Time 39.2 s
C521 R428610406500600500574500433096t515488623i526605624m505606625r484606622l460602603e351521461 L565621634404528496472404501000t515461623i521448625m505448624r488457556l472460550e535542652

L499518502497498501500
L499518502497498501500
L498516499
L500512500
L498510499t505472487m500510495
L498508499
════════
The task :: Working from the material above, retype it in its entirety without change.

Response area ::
Time 39.2 s
C521 R428610406500600500574500433096t515488623i526605624m505606625r484606622l460602603e351521461 L565621634404528496472404501000t515461623i521448625m505448624r488457556l472460550e535542652

L499518502497498501500
L499518502497498501500
L498516499
L500512500
L498510499t505472487m500510495
L498508499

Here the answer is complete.